For large models, when using the model buffer to load and compile, you need to set the path of the weight file separately, sets the model path through LoadConfig or UpdateConfig interface, where section is model_ File , key is mindir_path. When using the model path to load and compile, you do not need to set other parameters. The weight parameters will be automatically read.

Inputting the Data

Before the model execution, the input data needs to be set, using the GetInputs method, which directly gets all vectors of the model input Tensor. You can get the size of the data that the Tensor should fill in by the DataSize method of the MSTensor. The data type of the Tensor can be obtained by the DataType. The input host data is set by SetData method.

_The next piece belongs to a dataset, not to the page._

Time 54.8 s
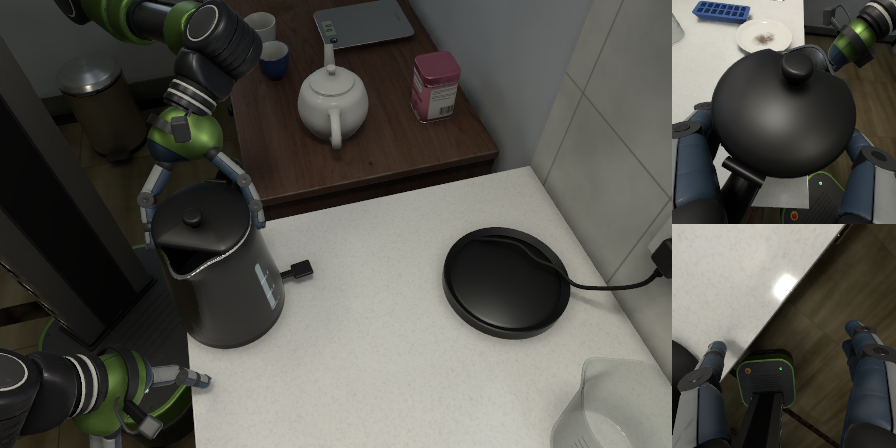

There are currently two ways to specify input data:

  1. By setting the input data via SetData, copying between hosts can be avoided and the input data will eventually be copied directly to the inference device.

    int SetTensorHostData(std::vector<mindspore::MSTensor> *tensors, std::vector<MemBuffer> *buffers) {
      if (!tensors || !buffers) {
        std::cerr << "Argument tensors or buffers cannot be nullptr" << std::endl;
        return -1;
      }
      if (tensors->size() != buffers->size()) {
        std::cerr << "tensors size " << tensors->size() << " != "
                  << " buffers size " << buffers->size() << std::endl;
        return -1;
      }
      for (size_t i = 0; i < tensors->size(); i++) {
        auto &tensor = (*tensors)[i];
        auto &buffer = (*buffers)[i];
        if (tensor.DataSize() != buffer.size()) {
          std::cerr << "Tensor data size " << tensor.DataSize() << " != buffer size " << buffer.size() << std::endl;
          return -1;
        }
        // set tensor data, and the memory should be freed by user
        tensor.SetData(buffer.data(), false);
        tensor.SetDeviceData(nullptr);
      }
      return 0;
    }
    
      auto inputs = model->GetInputs();
      // Set the input data of the model, this inference input will be copied directly to the device.
      SetTensorHostData(&inputs, &input_buffer);
    
  2. Copy the input data to the Tensor cache returned by MutableData. It should be noted that if the data address has been set by SetData, MutableData will return the data address of SetData, and you need to call SetData(nullptr) first.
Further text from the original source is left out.